A segunda secção do Manifesto lida com a relação entre proletários e comunistas. Aqui surgem ideias novas sobre a condução do processo político. Os comunistas não são um partido em oposição a outros partidos operários mas representam o todo. É o dogma fundamental do partido comunista. Não têm que estabelecer princípios próprios distintos do movimento proletário. O que os distingue não é um programa próprio mas o nível universal da sua prática. É a chamada fórmula da vanguarda: os comunistas são a secção mais resoluta dos trabalhadores; são seus objectivos formar o proletariado em classe, derrubar a burguesia, conquistar o poder político. O resto da secção lida com a exposição e defesa dos objectivos finais do comunismo. As ideias comunistas não resultam deste ou daquele reformador (Weltbesserer ). São a expressão das relações actuais de poder na luta de classes.
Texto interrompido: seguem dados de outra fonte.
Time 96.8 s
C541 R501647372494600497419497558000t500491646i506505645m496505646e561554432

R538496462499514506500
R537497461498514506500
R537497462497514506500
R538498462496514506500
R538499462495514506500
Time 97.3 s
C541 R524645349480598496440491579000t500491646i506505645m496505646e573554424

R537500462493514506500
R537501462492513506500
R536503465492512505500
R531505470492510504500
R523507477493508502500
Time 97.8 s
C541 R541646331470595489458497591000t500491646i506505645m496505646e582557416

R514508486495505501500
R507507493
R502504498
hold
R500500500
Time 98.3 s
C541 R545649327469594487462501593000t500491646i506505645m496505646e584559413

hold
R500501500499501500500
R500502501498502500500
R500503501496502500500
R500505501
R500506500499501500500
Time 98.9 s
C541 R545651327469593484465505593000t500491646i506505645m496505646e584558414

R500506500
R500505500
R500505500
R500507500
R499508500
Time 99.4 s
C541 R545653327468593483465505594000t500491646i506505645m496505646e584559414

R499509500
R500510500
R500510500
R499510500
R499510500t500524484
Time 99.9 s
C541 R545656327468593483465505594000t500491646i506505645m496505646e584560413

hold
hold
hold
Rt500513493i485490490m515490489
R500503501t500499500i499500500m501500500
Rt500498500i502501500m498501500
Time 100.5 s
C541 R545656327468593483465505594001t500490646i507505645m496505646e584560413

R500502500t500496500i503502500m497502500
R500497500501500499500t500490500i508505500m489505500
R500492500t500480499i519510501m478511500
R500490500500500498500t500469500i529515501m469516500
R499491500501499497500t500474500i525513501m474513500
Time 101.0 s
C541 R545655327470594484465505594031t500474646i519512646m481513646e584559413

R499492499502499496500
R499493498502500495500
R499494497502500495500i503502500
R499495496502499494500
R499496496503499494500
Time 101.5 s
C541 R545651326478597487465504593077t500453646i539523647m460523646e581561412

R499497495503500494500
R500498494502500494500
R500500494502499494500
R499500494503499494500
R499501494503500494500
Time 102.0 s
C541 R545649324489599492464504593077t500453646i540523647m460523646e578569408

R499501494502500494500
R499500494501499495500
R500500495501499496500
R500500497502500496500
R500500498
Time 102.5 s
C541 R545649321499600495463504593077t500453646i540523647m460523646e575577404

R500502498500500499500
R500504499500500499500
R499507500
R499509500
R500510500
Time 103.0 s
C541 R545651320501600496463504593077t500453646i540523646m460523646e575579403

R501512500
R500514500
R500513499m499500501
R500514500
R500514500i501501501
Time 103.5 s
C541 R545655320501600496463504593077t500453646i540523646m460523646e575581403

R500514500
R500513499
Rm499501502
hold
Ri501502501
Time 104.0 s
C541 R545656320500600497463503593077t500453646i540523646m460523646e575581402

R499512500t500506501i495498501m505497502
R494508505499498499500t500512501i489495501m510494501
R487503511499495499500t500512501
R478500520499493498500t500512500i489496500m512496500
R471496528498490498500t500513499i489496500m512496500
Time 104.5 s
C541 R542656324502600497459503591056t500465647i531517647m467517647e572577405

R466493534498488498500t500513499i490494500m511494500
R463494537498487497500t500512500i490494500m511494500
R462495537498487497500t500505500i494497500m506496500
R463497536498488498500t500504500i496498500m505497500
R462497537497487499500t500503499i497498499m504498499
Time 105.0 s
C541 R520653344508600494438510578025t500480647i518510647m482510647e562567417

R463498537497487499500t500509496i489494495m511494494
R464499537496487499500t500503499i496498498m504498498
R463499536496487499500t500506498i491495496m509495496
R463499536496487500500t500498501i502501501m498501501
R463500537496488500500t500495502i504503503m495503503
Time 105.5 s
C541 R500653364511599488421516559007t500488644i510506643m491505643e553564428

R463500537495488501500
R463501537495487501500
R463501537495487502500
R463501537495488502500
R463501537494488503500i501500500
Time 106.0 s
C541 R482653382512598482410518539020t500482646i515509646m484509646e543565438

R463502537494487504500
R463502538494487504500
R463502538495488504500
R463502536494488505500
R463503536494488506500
As teses comunistas não são pedidos programáticos para mudar a situação; pelo contrário, revelam a situação e sugerem tendências inerentes ao processo, até se conseguir a sua realização plena. Os comunistas querem abolir propriedade privada. E então ? Quase ninguém a possui ! E se os capitalistas a perderem será expropriação ? Não, porque o capital é poder social, resulta da actividade comum. Se o capital fôr convertido em propriedade social apenas perde o seu carácter de classe. O que os adversários chamam expropriação apenas transforma a situação actual em princípio de ordem pública. O mesmo tipo de argumento é depois aplicado às críticas contra a abolição do casamento burguês, nacionalidade, religião e verdades eternas.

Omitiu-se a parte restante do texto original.